Hydrogen peroxide UV photolysis is among the most widely used AOPs for the destruction of TOrCs in waters destined for reuse. Previous kinetic models of UV/H2O2 focus on the dynamics of hydroxyl radical production and consumption, as well as the reaction of the target organic with hydroxyl radicals. In this work, we build a predictive kinetic model for the destruction of p-cresol by hydrogen peroxide photolysis based on a complete reaction mechanism that includes reactions of intermediates with hydroxyl radicals. The results show that development of a predictive kinetic model to evaluate process performance requires consideration of the complete reaction mechanism, including reactions of intermediates with hydroxyl radicals.
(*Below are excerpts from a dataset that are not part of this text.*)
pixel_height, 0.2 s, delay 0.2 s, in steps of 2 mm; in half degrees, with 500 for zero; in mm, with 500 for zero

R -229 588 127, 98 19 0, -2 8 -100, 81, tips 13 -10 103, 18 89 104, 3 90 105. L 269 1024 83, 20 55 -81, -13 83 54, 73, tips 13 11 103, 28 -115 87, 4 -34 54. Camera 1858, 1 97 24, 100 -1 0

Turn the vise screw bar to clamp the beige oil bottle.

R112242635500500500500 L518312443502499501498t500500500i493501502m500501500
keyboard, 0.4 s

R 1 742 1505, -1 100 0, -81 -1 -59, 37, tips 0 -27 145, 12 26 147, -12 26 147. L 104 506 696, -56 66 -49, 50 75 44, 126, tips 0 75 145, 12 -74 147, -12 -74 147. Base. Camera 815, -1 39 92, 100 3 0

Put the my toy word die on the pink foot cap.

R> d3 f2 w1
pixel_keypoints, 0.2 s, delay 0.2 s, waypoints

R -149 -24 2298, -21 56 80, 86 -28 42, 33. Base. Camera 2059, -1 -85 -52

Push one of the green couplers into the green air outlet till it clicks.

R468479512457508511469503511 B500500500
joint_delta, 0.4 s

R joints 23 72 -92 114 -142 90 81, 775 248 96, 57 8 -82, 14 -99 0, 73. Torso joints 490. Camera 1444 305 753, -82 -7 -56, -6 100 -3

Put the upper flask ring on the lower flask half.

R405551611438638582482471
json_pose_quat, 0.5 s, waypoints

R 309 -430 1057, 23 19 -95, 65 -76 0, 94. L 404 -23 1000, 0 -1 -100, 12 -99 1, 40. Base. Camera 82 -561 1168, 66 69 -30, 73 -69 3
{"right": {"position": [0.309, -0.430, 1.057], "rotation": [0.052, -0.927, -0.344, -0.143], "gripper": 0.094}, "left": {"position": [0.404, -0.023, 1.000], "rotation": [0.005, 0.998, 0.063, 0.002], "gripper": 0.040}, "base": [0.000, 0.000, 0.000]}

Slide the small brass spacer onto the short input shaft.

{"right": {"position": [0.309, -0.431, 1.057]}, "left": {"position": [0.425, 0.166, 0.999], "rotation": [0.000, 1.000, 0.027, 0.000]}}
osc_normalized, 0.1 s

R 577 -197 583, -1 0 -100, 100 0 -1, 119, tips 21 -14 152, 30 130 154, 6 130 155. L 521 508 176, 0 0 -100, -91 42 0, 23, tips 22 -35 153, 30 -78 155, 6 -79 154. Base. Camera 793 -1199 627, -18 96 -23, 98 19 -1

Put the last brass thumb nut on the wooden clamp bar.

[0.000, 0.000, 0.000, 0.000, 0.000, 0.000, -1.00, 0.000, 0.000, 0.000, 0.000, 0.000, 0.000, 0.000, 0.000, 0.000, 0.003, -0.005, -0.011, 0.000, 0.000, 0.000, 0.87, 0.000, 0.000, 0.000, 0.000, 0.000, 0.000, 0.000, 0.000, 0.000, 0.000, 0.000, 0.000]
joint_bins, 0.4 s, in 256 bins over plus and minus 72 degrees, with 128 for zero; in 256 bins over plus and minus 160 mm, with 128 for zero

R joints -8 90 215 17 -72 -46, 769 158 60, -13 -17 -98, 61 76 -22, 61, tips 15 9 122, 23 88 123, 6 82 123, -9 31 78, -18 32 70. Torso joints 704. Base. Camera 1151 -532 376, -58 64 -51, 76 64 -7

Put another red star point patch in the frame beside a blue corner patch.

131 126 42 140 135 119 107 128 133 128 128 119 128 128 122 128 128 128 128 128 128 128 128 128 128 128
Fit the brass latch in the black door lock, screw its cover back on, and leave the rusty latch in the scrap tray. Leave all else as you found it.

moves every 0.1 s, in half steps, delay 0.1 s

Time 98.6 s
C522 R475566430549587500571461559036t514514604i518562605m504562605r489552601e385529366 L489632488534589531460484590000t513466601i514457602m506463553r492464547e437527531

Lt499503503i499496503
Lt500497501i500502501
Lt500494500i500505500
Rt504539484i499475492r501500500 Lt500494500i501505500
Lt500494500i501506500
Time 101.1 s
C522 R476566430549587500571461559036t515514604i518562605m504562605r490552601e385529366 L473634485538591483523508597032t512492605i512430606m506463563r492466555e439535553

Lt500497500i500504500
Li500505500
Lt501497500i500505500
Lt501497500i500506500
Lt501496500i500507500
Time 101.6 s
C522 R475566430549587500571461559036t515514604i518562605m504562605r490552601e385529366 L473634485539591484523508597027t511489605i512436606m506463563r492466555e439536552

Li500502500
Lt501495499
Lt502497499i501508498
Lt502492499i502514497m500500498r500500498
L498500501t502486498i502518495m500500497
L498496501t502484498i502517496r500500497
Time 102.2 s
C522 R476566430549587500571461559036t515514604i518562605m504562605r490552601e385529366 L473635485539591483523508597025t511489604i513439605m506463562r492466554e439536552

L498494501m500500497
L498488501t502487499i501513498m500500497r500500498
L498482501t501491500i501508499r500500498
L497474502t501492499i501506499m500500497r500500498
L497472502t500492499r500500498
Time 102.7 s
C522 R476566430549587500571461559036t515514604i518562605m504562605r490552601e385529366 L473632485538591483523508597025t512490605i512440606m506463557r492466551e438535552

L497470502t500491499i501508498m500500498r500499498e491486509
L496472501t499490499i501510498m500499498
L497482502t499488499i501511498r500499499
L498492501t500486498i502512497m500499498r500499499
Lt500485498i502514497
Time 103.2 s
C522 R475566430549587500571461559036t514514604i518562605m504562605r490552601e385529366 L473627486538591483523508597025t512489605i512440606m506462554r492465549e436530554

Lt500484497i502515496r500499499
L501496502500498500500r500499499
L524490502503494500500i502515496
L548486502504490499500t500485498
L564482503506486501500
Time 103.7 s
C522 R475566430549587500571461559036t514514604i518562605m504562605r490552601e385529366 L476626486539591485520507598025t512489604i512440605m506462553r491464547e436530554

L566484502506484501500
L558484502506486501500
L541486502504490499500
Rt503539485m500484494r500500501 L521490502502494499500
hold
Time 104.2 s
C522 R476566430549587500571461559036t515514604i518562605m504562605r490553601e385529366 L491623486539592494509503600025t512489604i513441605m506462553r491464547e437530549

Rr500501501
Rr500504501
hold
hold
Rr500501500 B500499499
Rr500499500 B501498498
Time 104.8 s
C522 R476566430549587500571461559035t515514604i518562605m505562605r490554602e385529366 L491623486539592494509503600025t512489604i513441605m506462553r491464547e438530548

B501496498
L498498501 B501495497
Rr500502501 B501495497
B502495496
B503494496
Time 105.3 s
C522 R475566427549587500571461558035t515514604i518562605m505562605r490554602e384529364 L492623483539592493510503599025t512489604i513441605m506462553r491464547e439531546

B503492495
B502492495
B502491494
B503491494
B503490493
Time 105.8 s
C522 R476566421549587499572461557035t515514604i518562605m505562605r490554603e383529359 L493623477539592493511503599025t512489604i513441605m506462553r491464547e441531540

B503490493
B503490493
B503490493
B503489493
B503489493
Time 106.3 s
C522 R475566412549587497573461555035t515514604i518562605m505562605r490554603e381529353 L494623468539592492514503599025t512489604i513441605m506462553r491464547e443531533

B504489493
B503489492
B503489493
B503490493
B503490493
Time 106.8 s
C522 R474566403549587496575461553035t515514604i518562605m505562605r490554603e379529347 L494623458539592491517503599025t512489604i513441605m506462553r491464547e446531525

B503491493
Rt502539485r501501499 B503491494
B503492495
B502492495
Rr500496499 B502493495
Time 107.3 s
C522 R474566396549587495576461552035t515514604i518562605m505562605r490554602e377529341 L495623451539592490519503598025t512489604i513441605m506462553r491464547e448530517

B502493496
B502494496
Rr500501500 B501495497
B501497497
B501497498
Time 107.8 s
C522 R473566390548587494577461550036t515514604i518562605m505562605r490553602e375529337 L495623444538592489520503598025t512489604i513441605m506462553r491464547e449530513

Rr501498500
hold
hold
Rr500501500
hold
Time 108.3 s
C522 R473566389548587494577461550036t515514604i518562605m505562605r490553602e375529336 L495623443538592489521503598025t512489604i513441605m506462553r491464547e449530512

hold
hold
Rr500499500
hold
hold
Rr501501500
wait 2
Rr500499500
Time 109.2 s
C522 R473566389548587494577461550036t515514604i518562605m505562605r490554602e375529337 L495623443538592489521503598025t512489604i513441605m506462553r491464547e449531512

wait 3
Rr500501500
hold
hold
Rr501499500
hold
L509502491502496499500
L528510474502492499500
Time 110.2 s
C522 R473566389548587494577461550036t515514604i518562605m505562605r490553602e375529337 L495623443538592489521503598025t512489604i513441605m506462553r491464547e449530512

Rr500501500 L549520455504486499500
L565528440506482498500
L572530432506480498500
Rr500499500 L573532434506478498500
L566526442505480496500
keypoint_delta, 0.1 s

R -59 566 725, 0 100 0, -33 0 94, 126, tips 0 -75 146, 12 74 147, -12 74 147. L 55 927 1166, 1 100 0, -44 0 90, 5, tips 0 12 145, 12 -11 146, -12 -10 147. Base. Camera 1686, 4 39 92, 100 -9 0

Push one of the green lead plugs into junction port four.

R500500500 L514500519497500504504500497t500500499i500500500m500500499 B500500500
Applying the model to an annular flow-through reactor with reflecting walls, the model mathematically demonstrates that the wall reflectivity significantly enhances the rate of conversion of the target, accounting for the UV light reflection from the reacting walls, as well as the hydrodynamics of the annular flow.
Direct and indirect sunlight photolysis is critically important in the breakdown of contaminants in effluent wastewater. The fate of a suite of TOrCs and estrogenic activity were investigated in an effluent-dependent stream. Some TOrCs, which are not sufficiently attenuated through biodegradation and soil adsorption were destructed obviously with distance of travel in the stream. Independent experiments, conducted in batch reactor with 17α-ethinylestradiol (EE2) spiked in effluent showed that attenuation of estrogenic compounds maybe due in part to indirect photolysis caused by formation of reactive species from sunlight absorption. Further investigation was conducted using selective probe compounds to characterize reactive species. And results showed that singlet oxygen generated from excited state of effluent organic matter was responsible for essentially all observed transformations of targets in the effluent in Tucson.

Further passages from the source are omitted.